Rev. Vessey then quotes from what he calls "one of the most cherished documents of our Church": the reply of our Board of Trustees, written by Albert Whitney, chair. Whitney's letter declares:
"Our speakers are men and women who are thinking and doing worth-while things in the life of the world. In inviting them to speak to us we hope that they will give us the spiritual aspects of those things that they have most at heart and unto which they have set their hands...You may say that the men and women that we get to speak to us on Sundays are not speaking the truth. Very well; let us say that they are right only half the time; but even fifty percent of truth from a man or woman who is doing and thinking things that are worth while is worth having. And as to the untruth -- we have no fear of that as long as it is in the open....Now, Mr. Editor, in your opposition to the activities of our organization I venture to say that you have done your full duty by the community in warning them not to attend our meetings. That is within your right. When you go beyond this point, however, and incite the community to deprive our speakers of their right to be heard, you are venturing on exceedingly dangerous ground. The right of free speech is sacred; it is guaranteed by the Constitution. When you tamper with that right you have undertaken something more serious than a fight with our Church; you have stepped into a larger arena. We have no right either to the credit or the distinction of being the defenders of the right of free speech, and I beg that you will not force us into accepting this too honorable position...We should prefer a more normal and slower development of our Church to a development under religious persecution. But whatever happens we shall stand unalterably upon our right to seek the truth wherever it may be found, for it is the truth that shall set us all free."

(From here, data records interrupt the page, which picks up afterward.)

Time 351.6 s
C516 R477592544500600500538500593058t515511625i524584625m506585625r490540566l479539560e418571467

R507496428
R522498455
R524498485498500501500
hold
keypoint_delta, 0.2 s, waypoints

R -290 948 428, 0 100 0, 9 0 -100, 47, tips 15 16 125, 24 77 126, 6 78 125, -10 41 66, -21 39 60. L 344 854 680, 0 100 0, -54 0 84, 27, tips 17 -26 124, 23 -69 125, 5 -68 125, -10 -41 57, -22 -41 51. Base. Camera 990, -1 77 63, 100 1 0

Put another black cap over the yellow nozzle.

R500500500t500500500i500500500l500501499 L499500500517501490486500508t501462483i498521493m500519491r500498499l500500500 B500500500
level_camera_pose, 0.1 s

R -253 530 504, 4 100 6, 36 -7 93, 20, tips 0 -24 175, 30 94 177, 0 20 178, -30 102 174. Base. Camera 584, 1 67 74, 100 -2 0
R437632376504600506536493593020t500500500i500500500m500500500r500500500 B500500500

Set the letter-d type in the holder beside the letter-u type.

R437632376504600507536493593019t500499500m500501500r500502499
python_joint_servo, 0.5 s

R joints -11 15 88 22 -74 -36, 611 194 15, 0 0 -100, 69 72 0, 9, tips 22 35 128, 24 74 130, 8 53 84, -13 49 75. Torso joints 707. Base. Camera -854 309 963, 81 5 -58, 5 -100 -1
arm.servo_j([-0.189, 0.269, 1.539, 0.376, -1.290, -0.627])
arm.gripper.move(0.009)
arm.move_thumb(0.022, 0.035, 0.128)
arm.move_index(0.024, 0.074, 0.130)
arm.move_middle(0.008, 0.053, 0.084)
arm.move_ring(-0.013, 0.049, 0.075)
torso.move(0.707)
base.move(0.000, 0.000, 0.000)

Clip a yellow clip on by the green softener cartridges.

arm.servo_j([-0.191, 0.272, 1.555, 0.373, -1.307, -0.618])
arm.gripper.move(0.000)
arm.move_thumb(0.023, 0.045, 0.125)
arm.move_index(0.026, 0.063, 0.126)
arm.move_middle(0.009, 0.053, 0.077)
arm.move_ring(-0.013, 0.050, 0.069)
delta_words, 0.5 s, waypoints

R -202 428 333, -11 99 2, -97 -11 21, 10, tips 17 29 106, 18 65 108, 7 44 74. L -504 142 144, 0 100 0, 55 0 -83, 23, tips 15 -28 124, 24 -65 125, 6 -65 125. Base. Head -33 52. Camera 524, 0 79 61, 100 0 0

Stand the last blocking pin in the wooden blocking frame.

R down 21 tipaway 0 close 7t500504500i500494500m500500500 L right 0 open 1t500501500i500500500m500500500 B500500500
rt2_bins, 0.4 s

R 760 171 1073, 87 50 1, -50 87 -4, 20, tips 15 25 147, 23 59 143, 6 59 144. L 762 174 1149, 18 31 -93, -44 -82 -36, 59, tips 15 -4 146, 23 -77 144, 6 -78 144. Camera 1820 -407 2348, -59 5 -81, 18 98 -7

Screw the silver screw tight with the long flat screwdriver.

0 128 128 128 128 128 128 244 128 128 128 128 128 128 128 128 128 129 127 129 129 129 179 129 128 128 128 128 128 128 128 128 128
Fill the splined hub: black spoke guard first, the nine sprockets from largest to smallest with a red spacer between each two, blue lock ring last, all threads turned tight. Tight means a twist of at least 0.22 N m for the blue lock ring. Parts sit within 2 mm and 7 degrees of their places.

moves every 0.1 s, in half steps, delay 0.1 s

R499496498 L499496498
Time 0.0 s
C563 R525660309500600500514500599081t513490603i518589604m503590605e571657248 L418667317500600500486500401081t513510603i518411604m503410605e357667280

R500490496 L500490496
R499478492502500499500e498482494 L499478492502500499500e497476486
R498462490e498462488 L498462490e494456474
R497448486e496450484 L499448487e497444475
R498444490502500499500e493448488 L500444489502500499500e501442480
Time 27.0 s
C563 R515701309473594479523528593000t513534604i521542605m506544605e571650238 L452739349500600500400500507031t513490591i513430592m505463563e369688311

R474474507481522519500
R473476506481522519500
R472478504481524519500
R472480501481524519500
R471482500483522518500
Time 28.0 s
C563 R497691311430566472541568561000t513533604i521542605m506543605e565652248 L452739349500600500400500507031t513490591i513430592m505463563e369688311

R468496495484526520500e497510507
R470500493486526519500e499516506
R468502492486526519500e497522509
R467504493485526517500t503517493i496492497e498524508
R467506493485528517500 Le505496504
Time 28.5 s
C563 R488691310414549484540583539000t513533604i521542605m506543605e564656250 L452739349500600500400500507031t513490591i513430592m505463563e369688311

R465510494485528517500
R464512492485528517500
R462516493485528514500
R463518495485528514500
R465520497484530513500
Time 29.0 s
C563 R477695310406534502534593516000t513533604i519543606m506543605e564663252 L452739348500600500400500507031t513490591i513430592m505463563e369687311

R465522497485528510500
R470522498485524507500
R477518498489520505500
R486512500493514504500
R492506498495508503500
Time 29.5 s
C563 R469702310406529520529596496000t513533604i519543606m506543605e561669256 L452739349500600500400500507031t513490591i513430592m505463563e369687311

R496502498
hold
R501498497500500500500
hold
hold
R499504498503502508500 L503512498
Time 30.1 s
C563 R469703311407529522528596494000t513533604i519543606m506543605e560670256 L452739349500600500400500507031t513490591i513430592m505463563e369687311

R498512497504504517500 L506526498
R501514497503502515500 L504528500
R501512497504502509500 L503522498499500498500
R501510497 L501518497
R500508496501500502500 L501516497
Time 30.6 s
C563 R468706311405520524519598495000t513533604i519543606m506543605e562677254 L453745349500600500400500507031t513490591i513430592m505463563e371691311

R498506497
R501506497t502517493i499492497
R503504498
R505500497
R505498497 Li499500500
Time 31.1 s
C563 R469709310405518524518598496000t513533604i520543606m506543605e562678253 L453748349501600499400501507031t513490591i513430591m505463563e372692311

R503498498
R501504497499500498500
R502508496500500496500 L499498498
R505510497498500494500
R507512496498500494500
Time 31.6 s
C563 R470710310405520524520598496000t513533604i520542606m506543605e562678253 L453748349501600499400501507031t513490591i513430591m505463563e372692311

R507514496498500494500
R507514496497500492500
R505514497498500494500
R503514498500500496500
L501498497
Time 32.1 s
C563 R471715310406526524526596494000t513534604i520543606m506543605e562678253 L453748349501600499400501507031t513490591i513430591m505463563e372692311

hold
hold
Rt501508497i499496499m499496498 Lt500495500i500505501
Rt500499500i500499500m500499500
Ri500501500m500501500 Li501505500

We stood by our principles, even when 800 of our neighbors gathered to protest against us, and the local paper castigated us. We stood ready to face what persecution might come.

I am but newly a White Plains Unitarian Universalist, but I am proud to be part of a people made of such stern and good stuff -- a people who stand for what needs to be stood for, who will say what must be said, whether it irks the neighbors or not.